И мне уже не хочется расставаться. Я действительно хочу еще раз постараться наладить с ней хорошие отношения. Использовать свой шанс, так сказать. И это чувство не отпускает меня до того момента, когда я пытаюсь обнять ее за талию, а она бросает на меня испепеляющий взгляд.
— Со мной все в порядке…
— Поехали ко мне.
— Что?
— Не уезжай на свою квартиру, ладно? Поехали лучше ко мне. Там у тебя будет своя комната. Если хочешь, я лягу на диване. Пока ты… ну, сама понимаешь. Как это лучше выразиться? Пока тебе не станет лучше.
Я понимаю, что подобное предложение ей не слишком нравится, но мысль о том, что сейчас придется возвращаться в сырую комнатушку, которую она снимает с тремя подружками, оказывается еще отвратительней. Мы ловим такси, и едем ко мне домой.
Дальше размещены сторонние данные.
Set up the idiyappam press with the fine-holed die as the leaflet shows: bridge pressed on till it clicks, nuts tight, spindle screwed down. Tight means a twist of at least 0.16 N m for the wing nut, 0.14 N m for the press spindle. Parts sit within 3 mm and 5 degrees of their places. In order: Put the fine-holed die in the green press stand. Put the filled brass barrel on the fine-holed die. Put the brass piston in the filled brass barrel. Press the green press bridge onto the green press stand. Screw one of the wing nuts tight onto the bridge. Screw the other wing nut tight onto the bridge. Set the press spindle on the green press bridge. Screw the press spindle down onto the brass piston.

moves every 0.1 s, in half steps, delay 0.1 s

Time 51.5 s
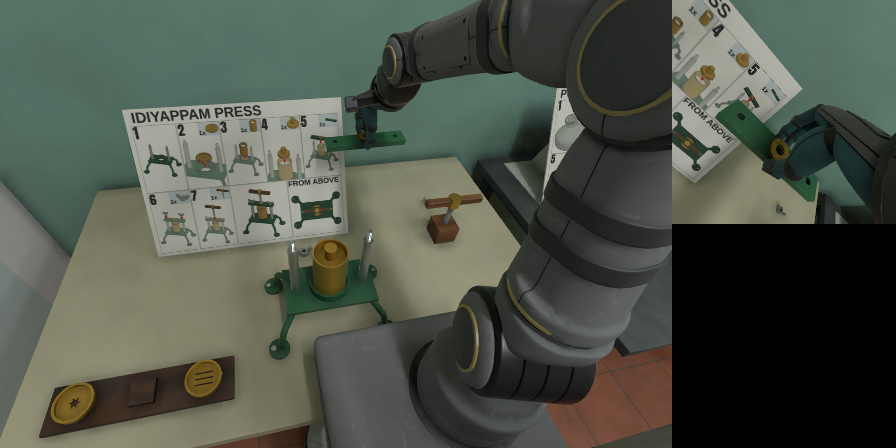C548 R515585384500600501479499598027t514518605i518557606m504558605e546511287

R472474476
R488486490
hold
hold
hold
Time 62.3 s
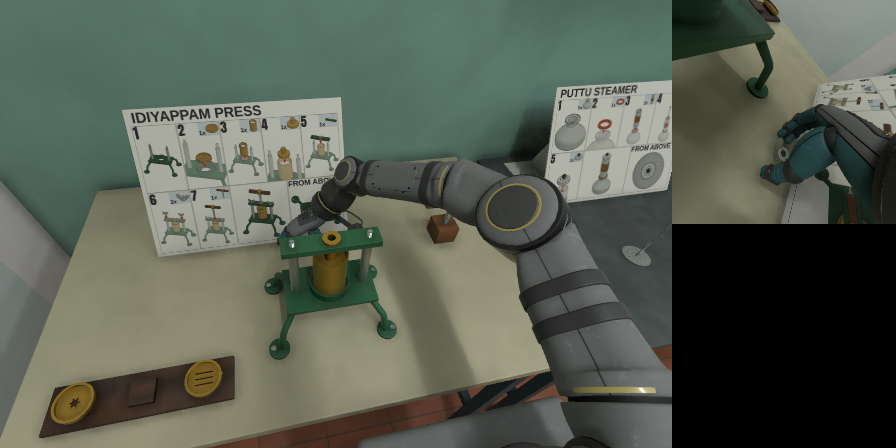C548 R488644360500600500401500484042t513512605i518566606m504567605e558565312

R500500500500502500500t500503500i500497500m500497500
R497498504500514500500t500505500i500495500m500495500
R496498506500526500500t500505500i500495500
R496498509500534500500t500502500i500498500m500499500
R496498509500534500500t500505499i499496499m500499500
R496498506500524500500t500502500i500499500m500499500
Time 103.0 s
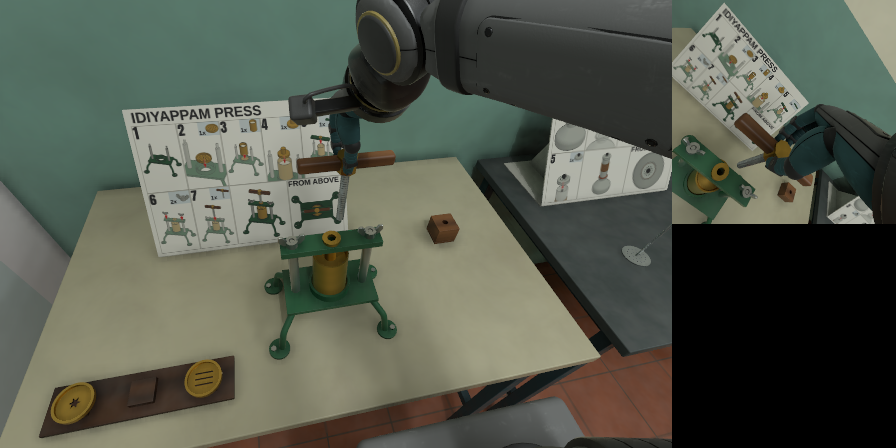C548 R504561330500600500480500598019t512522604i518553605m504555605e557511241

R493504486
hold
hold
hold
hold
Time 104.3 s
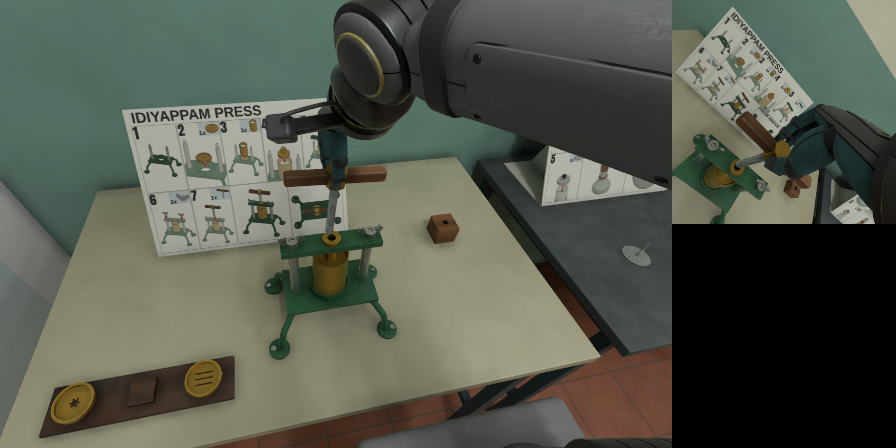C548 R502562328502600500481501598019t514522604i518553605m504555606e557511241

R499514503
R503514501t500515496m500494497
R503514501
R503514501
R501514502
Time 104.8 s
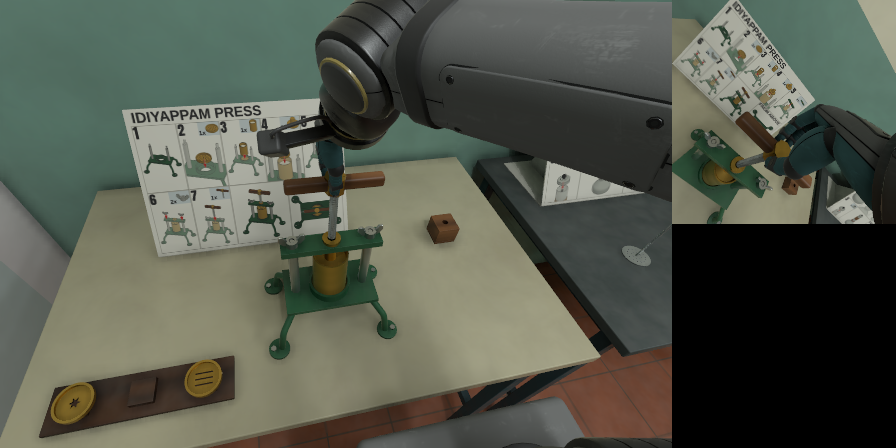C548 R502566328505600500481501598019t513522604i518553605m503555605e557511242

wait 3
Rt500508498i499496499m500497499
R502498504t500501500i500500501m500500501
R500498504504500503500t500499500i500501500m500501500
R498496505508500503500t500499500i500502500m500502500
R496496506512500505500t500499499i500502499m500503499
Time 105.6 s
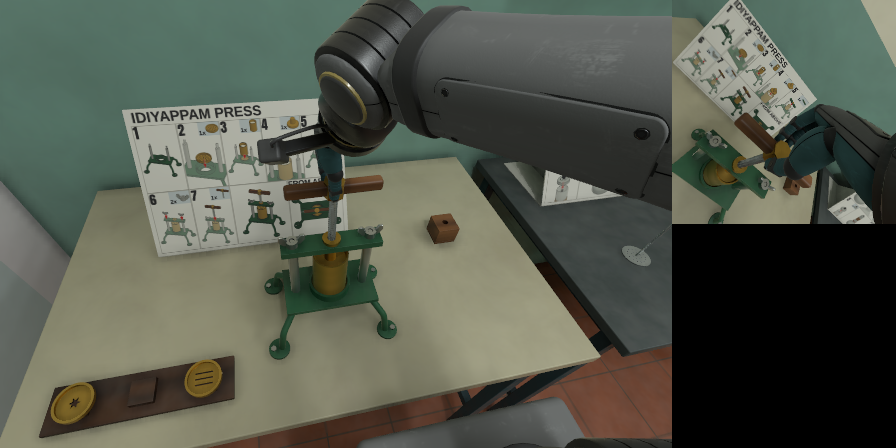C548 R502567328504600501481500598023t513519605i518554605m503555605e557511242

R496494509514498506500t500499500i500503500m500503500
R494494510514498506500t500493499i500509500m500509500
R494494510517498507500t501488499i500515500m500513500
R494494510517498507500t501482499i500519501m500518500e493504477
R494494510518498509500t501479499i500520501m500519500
Ольга сжалась внутри своего дешевенького черного пальто, и мы всю дорогу молчим, стараясь не касаться друг друга.
Очутившись в квартире, она передвигается медленно и очень осторожно, словно ее до сих пор мучает боль. Перед сном Ольга уходит в ванную и очень долго не возвращается оттуда. Когда она ложится и засыпает, я заглядываю в комнату, чтобы убедиться, что с ней все в порядке. Ее лицо почти такое же бледное, как наволочка на подушке.
Потом Ольга просыпается и спрашивает разрешения позвонить. Я отвечаю, что, мол, конечно, пусть звонит, куда хочет, для этого не нужно спрашивать моего разрешения. Она долго по-русски говорит с кем-то по телефону. Похоже, со своим бойфрендом. Оттого что девушка начинает всхлипывать, русский язык кажется мне еще более жестким и даже каким-то бессердечным.
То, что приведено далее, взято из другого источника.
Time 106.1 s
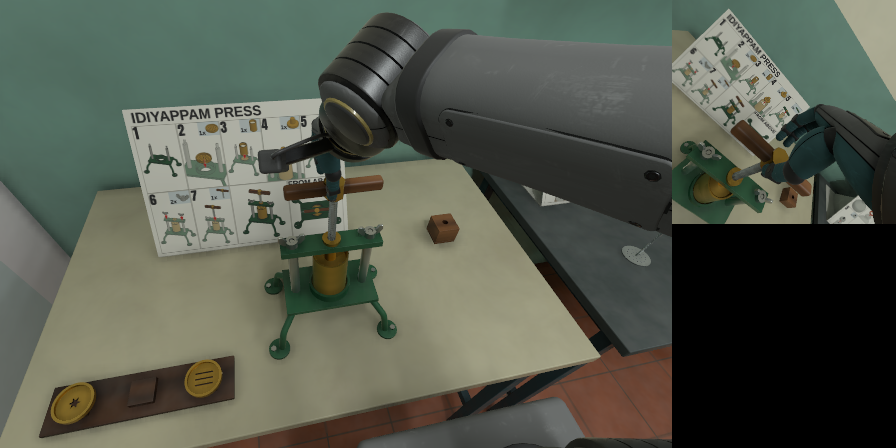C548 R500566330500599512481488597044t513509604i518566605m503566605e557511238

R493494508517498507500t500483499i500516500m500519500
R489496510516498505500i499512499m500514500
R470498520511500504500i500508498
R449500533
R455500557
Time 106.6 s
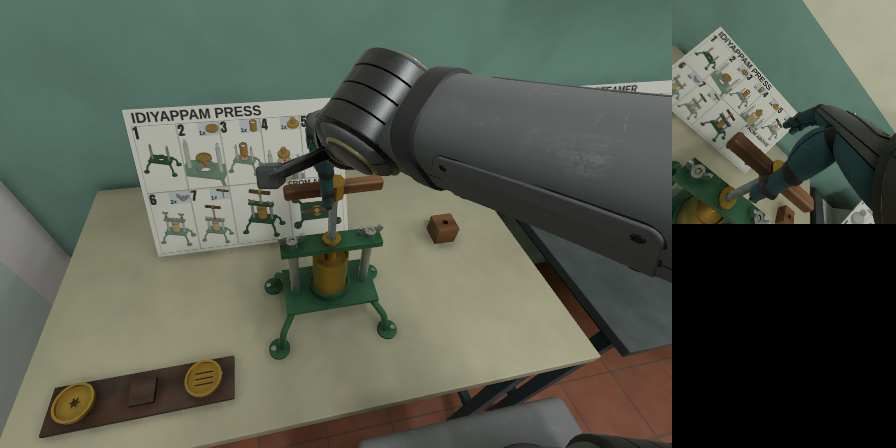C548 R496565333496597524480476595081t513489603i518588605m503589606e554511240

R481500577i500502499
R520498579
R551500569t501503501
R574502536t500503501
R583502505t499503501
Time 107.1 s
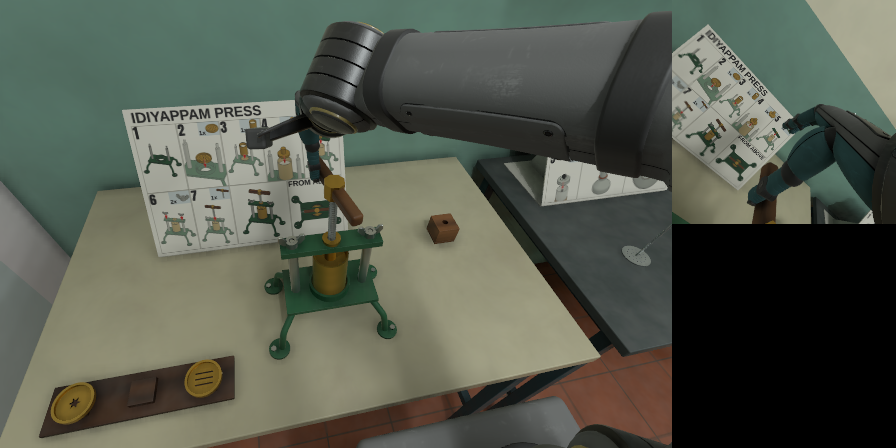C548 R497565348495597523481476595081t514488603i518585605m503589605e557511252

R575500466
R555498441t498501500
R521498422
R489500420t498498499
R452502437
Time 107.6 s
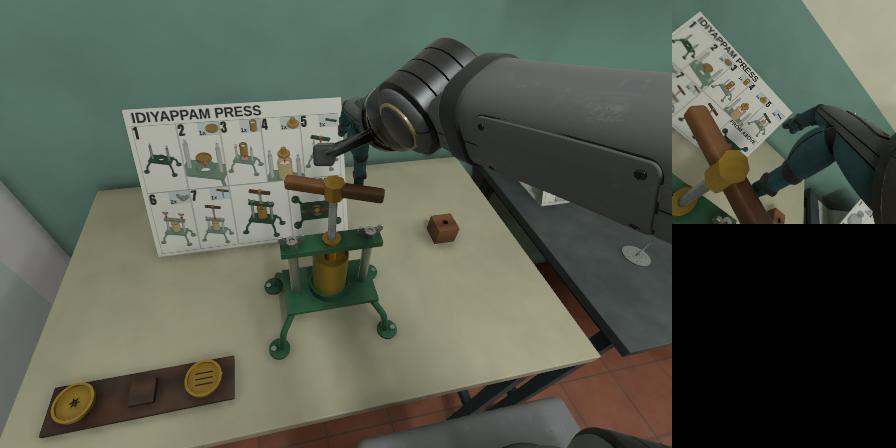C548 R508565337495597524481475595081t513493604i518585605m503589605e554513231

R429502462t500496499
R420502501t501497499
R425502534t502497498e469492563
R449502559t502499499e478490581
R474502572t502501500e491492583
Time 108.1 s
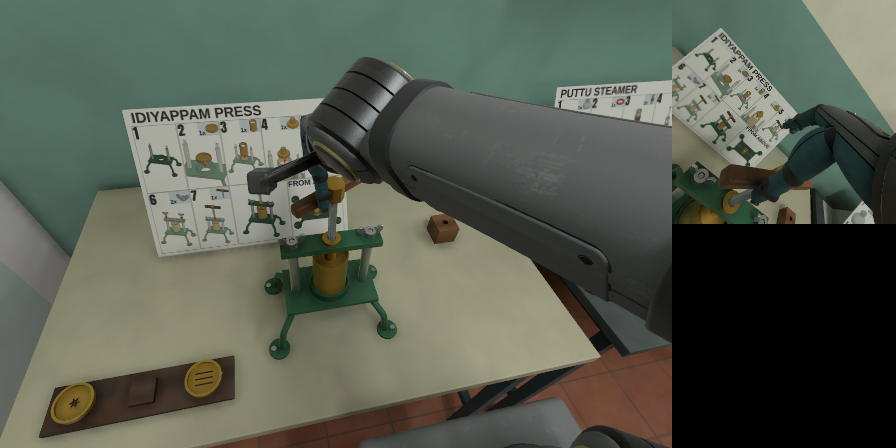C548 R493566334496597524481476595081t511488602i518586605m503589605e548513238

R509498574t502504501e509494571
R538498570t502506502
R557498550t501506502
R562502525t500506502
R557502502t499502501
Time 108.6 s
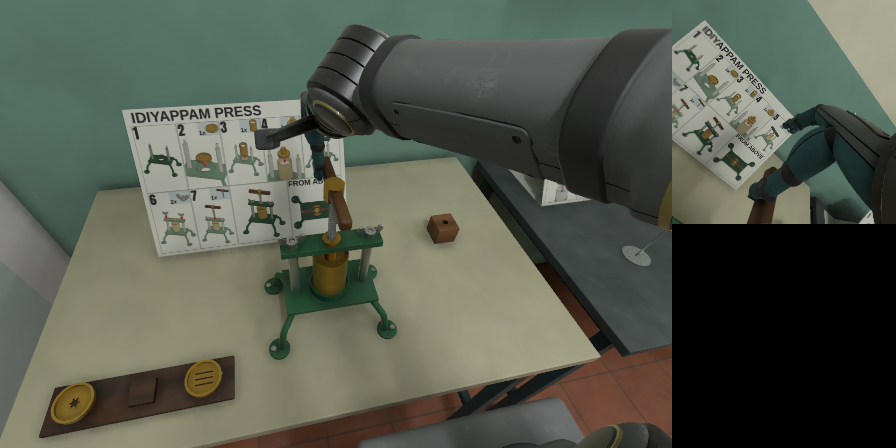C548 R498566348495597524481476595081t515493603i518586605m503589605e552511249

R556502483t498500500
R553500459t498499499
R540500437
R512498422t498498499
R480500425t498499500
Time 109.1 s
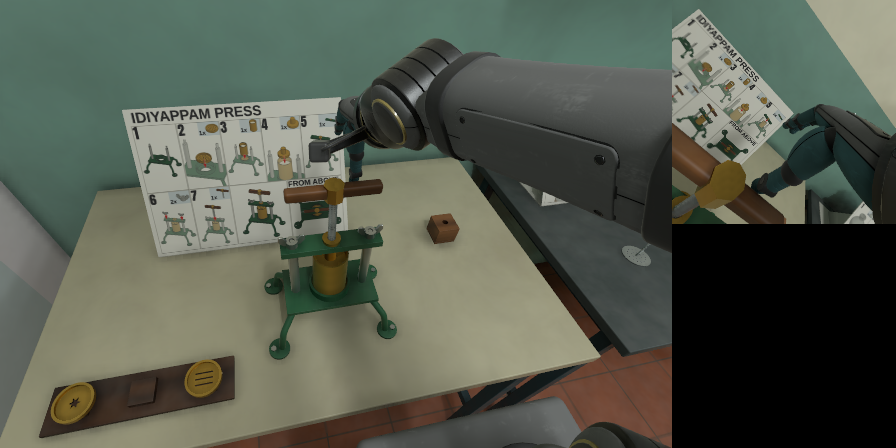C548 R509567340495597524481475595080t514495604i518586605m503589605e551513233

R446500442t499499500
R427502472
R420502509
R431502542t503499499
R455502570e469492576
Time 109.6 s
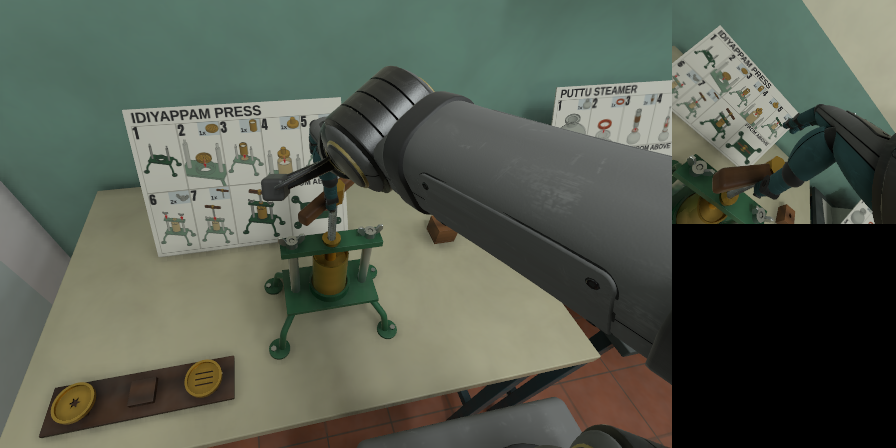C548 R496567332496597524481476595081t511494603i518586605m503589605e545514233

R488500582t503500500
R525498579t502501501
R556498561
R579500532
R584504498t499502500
Я не могу даже предположить, что она ему рассказывает. Разговор заканчивается, и Ольга вежливо благодарит меня за то, что я позволил ей позвонить домой. Как будто мы чужие друг другу люди и даже не знакомы, словно просто очутились за одним столом в гостях и я только что передал ей солонку. После этого она, шаркая ногами, снова отправляется спать.
Зимний день быстро заканчивается, и в мою квартиру заползает темнота. Но я даже не включаю свет. Я в полном одиночестве сижу в гостиной, закрыв лицо руками, а Ольга спит на моей кровати, изредка что-то бормоча во сне и даже выкрикивая. Может быть, это чье-то имя. Я сижу и думаю о том, как сильно мы с Роуз хотели ребенка. Это было бы самым лучшим, что только могло произойти с нами в этом мире. Это стало бы ценнейшим даром, причем для нас обоих. Для моей жены и для меня. Как же мы старались, чтобы наше желание исполнилось!
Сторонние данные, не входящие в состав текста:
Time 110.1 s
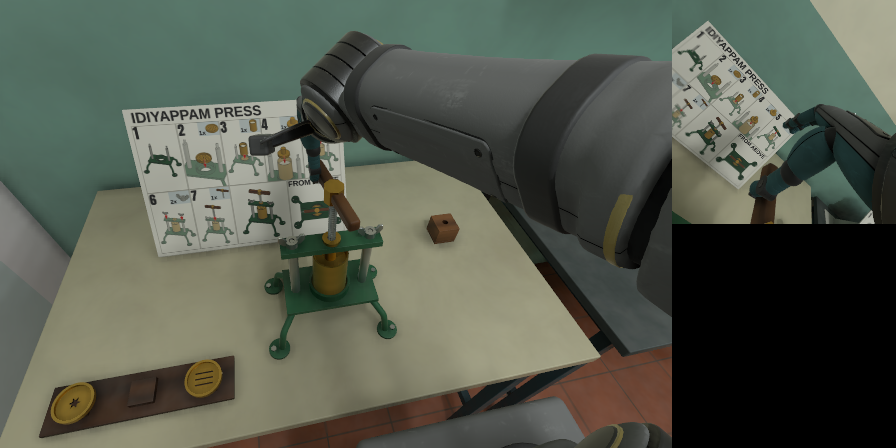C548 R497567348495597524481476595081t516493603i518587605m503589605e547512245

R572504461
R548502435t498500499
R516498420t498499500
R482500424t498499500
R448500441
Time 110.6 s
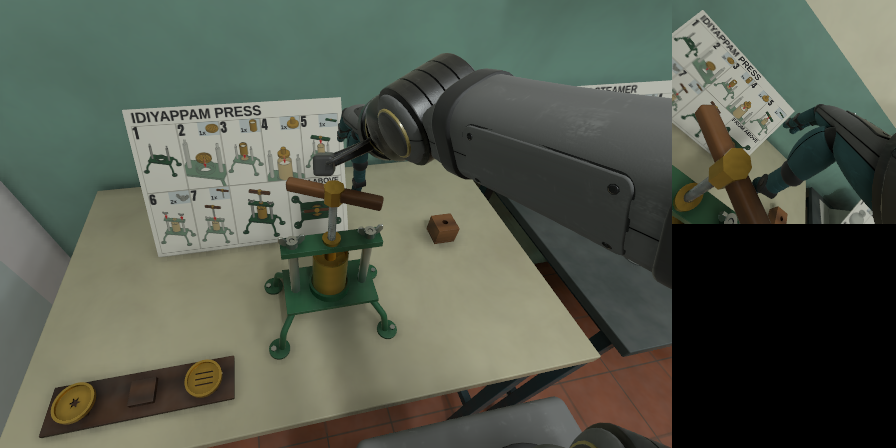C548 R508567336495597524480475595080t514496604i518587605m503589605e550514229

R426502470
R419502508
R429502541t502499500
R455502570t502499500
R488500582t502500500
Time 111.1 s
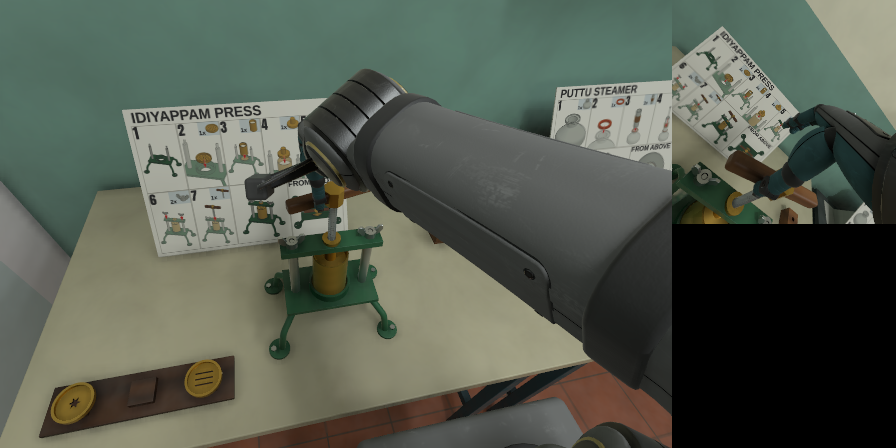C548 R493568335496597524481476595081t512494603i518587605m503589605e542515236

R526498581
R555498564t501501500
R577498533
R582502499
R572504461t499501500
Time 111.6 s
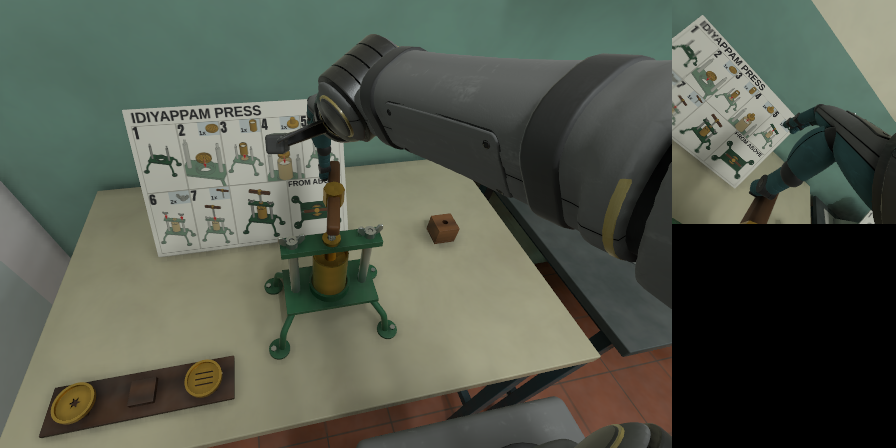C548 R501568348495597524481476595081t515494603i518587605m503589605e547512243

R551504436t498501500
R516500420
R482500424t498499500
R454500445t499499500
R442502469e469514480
Мы начали свои попытки сразу же, с первого дня после свадьбы. У нее все необходимое «оборудование» находилось рядом с кроватью. На тумбочке лежал бело-розовый футляр с термометром, чтобы измерять температуру сразу после пробуждения. Тут же лежала «волшебная» палочка, которую она забирала с собой в ванную и с ее помощью проверяла начало овуляции. Так мы определяли, когда лучше всего возобновить попытки. Все данные строго заносились в дневник.